From May through early October, the stock market moved lower as the debt ceiling debate raged in Washington, and the economy and Europe worried markets.

The S&P bottomed in early October at 1,074, just as the Fed embarked on yet another program, "operation twist." The "twist" involves Fed purchases of longer duration Treasurys, using the proceeds from sales of shorter term securities.

The S&P 500 since then has gained more than 22 percent, hitting occasional bumps related to the European debt crisis.

Coincidental or not, the Fed has been there whenever the bull has needed an extra push.

Stuart Freeman, chief equity strategist for Wells Fargo Advisors, said the Fed's easing programs, aside from the improved economy, has definitely been a factor driving stocks.

"We probably wouldn't have reached 1,370 until maybe the middle of this year" were it not for the Fed's activity, said Freeman.
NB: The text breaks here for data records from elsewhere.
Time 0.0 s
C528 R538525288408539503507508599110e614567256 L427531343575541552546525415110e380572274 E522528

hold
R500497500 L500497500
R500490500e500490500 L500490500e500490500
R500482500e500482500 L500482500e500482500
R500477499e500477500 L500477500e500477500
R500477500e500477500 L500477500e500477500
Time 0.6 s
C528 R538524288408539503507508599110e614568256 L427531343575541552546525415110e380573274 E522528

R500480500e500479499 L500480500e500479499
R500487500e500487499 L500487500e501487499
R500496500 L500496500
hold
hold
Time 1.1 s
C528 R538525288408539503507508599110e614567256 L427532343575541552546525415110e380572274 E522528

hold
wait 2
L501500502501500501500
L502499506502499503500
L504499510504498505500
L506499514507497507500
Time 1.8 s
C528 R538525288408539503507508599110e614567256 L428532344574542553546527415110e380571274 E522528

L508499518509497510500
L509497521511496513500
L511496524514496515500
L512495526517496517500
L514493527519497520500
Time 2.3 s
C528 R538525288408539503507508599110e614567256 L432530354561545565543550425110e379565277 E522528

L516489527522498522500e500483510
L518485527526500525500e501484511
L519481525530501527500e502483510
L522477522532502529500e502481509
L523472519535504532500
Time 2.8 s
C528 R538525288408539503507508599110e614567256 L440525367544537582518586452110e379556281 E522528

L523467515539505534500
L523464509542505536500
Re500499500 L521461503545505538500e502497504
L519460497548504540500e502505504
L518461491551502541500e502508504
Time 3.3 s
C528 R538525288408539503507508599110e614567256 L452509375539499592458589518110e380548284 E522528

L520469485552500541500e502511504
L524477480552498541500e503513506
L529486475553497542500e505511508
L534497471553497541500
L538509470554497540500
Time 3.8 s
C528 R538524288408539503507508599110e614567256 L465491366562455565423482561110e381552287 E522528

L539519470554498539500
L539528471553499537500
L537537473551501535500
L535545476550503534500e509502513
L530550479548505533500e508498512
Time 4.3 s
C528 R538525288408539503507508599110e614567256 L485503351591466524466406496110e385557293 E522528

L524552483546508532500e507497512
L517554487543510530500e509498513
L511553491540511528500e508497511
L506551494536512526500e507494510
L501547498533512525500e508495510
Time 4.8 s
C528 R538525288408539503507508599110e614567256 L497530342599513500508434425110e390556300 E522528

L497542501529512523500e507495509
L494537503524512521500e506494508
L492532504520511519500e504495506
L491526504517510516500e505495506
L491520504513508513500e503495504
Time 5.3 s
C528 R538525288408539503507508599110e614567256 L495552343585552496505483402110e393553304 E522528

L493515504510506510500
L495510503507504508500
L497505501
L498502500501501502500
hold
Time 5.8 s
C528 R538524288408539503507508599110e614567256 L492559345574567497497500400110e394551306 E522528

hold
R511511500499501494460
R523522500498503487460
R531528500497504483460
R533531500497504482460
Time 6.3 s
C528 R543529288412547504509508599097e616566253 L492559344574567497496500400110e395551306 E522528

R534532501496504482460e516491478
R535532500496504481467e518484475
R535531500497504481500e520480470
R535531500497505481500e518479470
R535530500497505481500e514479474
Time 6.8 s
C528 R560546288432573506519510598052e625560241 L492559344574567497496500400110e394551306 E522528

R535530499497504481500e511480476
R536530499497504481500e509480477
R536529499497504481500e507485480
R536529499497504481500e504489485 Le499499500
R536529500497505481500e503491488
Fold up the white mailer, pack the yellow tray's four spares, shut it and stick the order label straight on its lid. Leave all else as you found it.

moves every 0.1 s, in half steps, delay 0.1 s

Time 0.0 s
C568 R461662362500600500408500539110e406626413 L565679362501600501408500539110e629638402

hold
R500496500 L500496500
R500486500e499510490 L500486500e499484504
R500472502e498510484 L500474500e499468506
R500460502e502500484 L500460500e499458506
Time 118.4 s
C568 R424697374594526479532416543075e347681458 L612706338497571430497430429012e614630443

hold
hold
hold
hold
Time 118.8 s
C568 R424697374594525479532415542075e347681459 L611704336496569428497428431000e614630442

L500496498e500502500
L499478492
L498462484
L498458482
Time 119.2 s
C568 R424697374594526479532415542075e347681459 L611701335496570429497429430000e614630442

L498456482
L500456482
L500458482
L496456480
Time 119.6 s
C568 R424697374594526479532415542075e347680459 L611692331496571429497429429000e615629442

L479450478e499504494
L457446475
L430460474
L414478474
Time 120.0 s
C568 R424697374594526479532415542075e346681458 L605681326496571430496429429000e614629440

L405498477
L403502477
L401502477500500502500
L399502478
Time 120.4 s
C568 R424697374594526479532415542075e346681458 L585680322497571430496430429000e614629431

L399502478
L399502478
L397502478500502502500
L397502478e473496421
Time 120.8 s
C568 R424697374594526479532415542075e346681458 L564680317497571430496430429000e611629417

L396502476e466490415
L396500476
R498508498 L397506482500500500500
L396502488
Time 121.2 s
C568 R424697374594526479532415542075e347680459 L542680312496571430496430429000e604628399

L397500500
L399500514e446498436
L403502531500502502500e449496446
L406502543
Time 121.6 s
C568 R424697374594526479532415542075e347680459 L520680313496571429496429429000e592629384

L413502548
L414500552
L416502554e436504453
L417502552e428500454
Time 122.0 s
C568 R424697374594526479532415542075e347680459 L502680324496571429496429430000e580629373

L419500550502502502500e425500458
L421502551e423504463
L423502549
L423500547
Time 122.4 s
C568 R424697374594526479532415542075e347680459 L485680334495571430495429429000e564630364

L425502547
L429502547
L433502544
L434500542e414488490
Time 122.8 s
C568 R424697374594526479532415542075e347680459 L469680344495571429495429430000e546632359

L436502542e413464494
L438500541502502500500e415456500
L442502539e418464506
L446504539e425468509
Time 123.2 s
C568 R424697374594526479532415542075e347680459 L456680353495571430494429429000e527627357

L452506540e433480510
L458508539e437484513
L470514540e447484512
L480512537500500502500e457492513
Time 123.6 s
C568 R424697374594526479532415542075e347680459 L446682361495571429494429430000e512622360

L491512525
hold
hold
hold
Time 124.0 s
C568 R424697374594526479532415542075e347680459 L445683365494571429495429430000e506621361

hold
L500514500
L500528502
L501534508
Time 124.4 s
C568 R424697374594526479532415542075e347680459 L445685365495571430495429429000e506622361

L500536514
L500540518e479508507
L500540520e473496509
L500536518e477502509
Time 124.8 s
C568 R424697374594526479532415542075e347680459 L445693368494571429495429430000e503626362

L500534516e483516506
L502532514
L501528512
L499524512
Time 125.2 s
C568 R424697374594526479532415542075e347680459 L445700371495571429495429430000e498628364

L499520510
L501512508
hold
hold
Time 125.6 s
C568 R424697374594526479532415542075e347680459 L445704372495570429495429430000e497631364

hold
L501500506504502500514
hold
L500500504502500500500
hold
He noted that the announcement of QE2 last year drove the S&P well above the rest of the prior stock rebound cycles by April and May, and well above his then year end target of 1,250-1,275. (see chart here)

Freeman says that as QE2 came to an end, investors anticipated that the economy might slow without help from the Fed, and it proceeded to move lower during the softer economic period last summer. The S&P, at that point, was performing below the levels of recoveries in the early 1980s and the early 1970s.

He cautions the same thing could happen this year, with the bull galloping too far ahead of where it may ultimately end up finishing the year. Feeding the bull once more is the promise of more Fed easing.